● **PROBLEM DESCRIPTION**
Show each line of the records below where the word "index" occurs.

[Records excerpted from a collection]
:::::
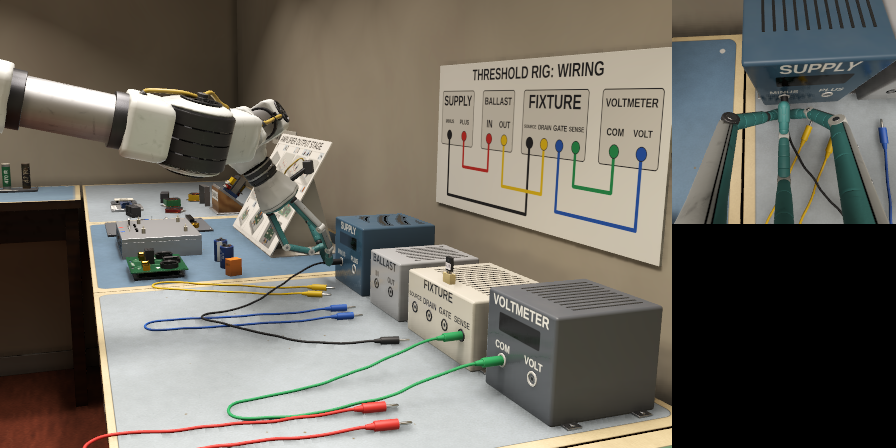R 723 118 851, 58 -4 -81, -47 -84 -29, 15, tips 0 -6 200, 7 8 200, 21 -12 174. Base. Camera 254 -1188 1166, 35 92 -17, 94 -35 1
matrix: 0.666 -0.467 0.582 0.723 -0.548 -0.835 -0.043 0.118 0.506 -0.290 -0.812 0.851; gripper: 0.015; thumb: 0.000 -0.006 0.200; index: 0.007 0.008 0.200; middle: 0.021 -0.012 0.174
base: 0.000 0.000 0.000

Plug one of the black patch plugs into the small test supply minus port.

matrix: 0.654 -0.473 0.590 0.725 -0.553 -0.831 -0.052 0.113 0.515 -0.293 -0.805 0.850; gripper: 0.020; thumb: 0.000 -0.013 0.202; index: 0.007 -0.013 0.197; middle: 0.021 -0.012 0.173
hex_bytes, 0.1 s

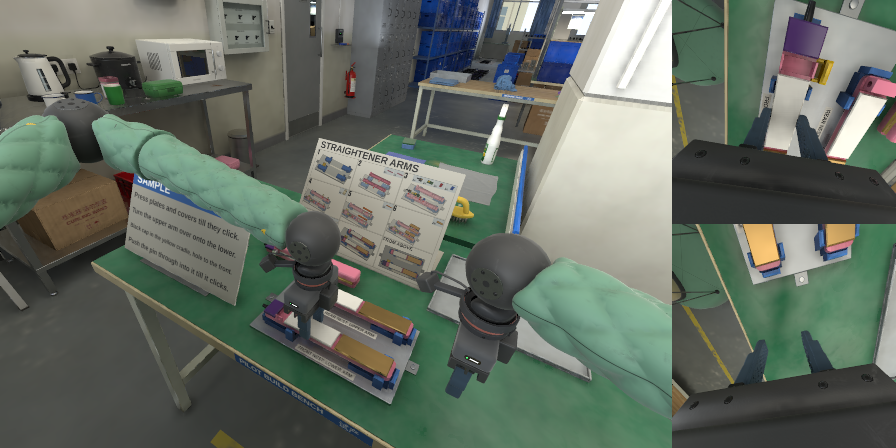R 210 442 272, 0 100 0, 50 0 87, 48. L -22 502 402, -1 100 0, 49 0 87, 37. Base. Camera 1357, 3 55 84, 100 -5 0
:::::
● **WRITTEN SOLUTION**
matrix: 0.666 -0.467 0.582 0.723 -0.548 -0.835 -0.043 0.118 0.506 -0.290 -0.812 0.851; gripper: 0.015; thumb: 0.000 -0.006 0.200; index: 0.007 0.008 0.200; middle: 0.021 -0.012 0.174
matrix: 0.654 -0.473 0.590 0.725 -0.553 -0.831 -0.052 0.113 0.515 -0.293 -0.805 0.850; gripper: 0.020; thumb: 0.000 -0.013 0.202; index: 0.007 -0.013 0.197; middle: 0.021 -0.012 0.173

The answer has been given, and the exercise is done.